(no title)
Arkhaine_kupo | 3 months ago
its unsurprising that a company heavily invested in LLMs would describe clustered information as a world model, but it isnt. Transformer models, for video or text LLMs dont have the kind of stuff you would need to have a world model. They can mimic some level of consistency as long as the context window holds, but that disappears the second the information leaves that space.
In terms of human cognition it would be like the difference between short term memory, long term memory and being able to see the stuff in front of you. A human can instinctively know the relative weight, direction and size of objects and if a ball rolls behind a chair you still know its there 3 days later. A transformer model cannot do any of those things and at best can remember the ball behind the chair until enough information comes in to push it out of the context window at which point it can not reapper.
> putting a word at the end of the second line of a poem based on the rhyme they need for the last)
that is the kind of work that exists inside its conext window. Feed it a 400 page book, which any human could easily read, digest, parse and understand and make it do a single read and ask questions about different chapters. You will quickly see it make shit up that fits the information given previously and not the original text.
> We really don't know how these things tick
I don't know enough about the universe either. But if you told me that there are particles smaller than plank length and others that went faster than the speed of light then I would tell you that it cannot happen due to the basic laws of the universe. (I know there are studies on FTL neutrinos and dark matter but in general terms, if you said you saw carbon going FTL I wouldnt believe you).
Similarly, Transformer models are cool, emergent properties are super interesting to study in larger data sets. Adding tools to the side for deterministic work helps a lot, agenctic multi modal use is fun. But a transformer does not and cannot have a world model as we understand it, Yann Lecunn left facebook because he wants to work on world model AIs rather than transformer models.
> If you put a person in charge of predicting which direction a fish will be facing in 5 minutes,
what that human will never do is think the fish is gone because he went inside the castle and he lost sight of it. Something a transformer would.
ToValueFunfetti|3 months ago
Long-term memory and object permanence don't seem necessary for thought. A 1-year-old can think, as can a late-stage Alzheimers patient. Neither could get through a 400-page book, but that's irrelevant.
Listing human capabilities that LLMs don't have doesn't help unless you demonstrate these are prerequisites for thought. Helen Keller couldn't tell you the weight, direction, or size of a rolling ball, but this is not relevant to the question of whether she could think.
Can you point to the speed-of-light analogy laws that constrain how LLMs work in a way that excludes the possibility of thought?
Arkhaine_kupo|3 months ago
a world model in AI has specific definition, which is an internal representation that the AI can use to understand and simulate its environment.
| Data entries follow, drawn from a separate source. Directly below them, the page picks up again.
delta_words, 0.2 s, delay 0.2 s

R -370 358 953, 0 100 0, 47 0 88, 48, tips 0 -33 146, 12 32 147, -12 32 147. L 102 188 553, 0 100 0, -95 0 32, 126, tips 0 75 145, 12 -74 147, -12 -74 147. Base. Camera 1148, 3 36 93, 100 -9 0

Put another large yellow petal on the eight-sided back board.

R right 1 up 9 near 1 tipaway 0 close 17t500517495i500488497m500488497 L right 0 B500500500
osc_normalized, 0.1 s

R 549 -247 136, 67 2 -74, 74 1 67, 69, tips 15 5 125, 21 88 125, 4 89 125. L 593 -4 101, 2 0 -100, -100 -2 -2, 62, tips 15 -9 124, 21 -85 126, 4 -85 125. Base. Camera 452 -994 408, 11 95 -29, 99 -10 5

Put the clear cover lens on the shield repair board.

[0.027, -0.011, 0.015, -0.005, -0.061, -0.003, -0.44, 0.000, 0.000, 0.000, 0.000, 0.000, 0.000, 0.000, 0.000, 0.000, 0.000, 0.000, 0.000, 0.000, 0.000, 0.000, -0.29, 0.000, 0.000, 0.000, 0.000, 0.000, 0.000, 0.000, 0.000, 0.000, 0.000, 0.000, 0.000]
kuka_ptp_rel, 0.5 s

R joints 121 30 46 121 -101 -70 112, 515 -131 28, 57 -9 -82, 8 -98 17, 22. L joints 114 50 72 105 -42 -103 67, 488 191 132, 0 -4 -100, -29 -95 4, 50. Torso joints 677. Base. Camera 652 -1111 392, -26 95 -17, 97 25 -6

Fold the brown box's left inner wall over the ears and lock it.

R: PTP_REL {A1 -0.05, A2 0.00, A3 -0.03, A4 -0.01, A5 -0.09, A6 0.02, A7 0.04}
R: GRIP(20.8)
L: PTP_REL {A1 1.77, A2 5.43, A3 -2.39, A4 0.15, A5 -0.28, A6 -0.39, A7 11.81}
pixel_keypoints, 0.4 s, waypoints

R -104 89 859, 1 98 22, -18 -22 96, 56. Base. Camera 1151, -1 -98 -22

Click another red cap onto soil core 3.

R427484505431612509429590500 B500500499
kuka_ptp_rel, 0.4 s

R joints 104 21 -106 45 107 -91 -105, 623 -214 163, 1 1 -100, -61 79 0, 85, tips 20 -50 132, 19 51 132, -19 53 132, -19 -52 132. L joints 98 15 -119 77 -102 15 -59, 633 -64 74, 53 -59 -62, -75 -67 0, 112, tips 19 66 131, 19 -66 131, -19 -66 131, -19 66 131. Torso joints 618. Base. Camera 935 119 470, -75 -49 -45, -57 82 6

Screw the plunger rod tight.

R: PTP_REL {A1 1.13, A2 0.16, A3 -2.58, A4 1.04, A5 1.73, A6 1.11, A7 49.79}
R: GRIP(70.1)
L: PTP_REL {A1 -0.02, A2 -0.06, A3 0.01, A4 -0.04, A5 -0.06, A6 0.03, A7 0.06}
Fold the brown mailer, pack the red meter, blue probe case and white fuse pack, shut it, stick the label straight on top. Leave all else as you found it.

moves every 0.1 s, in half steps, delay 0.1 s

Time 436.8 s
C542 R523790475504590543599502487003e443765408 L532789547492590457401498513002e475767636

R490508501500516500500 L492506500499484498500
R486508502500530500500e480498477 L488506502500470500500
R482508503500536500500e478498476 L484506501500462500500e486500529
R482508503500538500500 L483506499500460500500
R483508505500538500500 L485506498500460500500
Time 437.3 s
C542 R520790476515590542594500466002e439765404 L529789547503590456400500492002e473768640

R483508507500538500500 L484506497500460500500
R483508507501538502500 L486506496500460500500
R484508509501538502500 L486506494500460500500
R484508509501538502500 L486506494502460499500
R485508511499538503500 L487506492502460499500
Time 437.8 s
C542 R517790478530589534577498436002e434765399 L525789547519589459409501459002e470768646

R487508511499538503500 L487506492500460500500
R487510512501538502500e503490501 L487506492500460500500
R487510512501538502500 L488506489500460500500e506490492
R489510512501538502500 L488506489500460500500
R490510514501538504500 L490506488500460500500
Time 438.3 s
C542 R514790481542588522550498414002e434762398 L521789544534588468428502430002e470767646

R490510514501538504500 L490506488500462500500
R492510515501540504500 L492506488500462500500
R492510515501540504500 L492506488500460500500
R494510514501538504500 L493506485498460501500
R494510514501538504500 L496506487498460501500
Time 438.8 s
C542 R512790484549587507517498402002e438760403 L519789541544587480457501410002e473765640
> Long-term memory and object permanence don't seem necessary for thought. A 1-year-old can think, as can a late-stage Alzheimers patient
Both those cases have long term memory and object permanence, they also have a developing memory or memory issues. But the issues are not constrained by their context window. Children develop object permance in the first 8 months, and similar to distinguishing between their own body and their mothers that is them developing a world model. Toddlers are not really thinking, they are responding to stimulus, they feel huger they cry. They hear a loud sound they cry. Its not really them coming up with a plan to get fed or attention
> Listing human capabilities that LLMs don't have doesn't help unless you demonstrate these are prerequisites for thought. Helen Keller couldn't tell you the weight, direction, or size of a rolling ball
Helen Keller had understanding in her mind of what different objects were, she started communicating because she understood the word water with her teacher running her finger through her palm.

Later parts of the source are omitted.